Papermaking is metaphorically and symbolically powerful. It is a process involving destruction, deconstruction, and transformation, re-incorporating the old into something new. I found the experience satisfying, stress relieving, and cathartic on a kinesthetic/sensory level as I ripped the paper, blended it, and pressed the cold mulch into sheets between towels. The product was beautiful as well: chunky, thick paper that felt sentimental, like pages of an old diary or manuscript. Scraps of what the paper had once been, bits of an old journal I took sermon notes in church, surfaced here and there. I am in the midst of my own process of deconstruction: deconstructing my faith. I was raised Christian, my parents were missionaries; my whole community growing up was religious. Christianity is woven intimately into my identity, my past, my relationships. However, over the past few years my beliefs have radically changed and I no longer identify as religious. This process has been incredibly painful as it feels like the rug is pulled out from under me and I have to navigate what it means to still be a part of my family and my community, and still maintain a connection to past self and life I feel so alienated from. It also means I am faced with the new task of exploring questions like what do I leave behind? What do I still take with me? What do I value? The papermaking process felt incredibly relevant to this process. There was destruction and loss of the old. There is a new object that both is a fresh slate and carries a history with it.
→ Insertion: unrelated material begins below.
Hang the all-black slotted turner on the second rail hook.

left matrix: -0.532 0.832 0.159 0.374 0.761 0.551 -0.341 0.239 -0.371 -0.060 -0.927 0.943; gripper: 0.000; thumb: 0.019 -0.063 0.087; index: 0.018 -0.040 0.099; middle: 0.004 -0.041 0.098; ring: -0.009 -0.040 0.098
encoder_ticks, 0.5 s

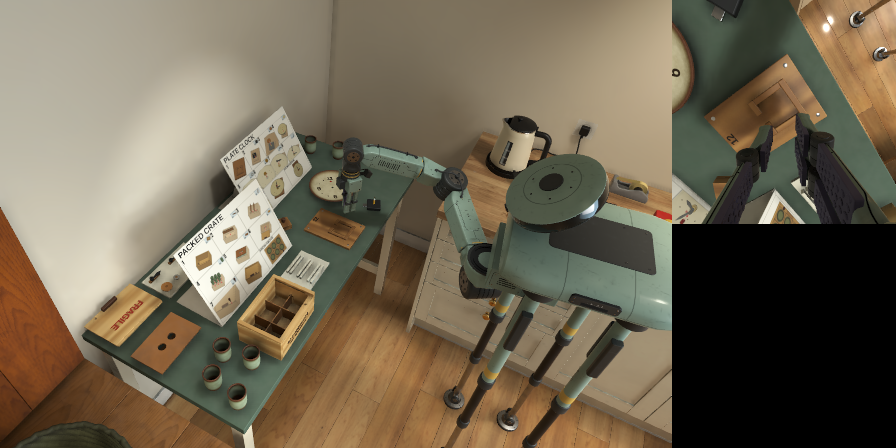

Because of the transformative nature of the process, I believe papermaking would be a helpful intervention for adults with trauma and stressor related disorders. Trauma literally means to shatter. Traumatized people know what it is to feel shredded, fragmented, destroyed. The task of healing trauma is to find a way to incorporate and process trauma memory and reestablish a sense of self and a new sense of meaning. There is no way to erase trauma; it transforms us and we carry it with us. But there is the possibility of rearranging our relationship with the trauma. Additionally, on a kinesthetic level, repetitive motion, such as the ripping could be soothing and cathartic. Part of trauma work is also grief work. Depending on the nature of the trauma is could be the actual loss of a loved one, or loss of a sense of safety, identity. Papermaking lends itself well to that process as well as it maintains connection to the past, but it involves creating something new. In Craft in Art Therapy, the author states “Transformation can take place through reworking, revising, reforming, adjusting, or altering-all processes that hold symbolic value and thus have unique therapeutic potential…the alchemical process of transformation, along with constructing, destructing, and reconstructing can provide a parallel inner alchemical process of transformation” (Leone, 2020, p. 17). This quote actually refers to ceramics, but I found papermaking mirrored this process.


Reference:

Leone, L. (Ed.). (2020). Craft in Art Therapy: Diverse Approaches to the Transformative Power of Craft Materials and Methods. Routledge.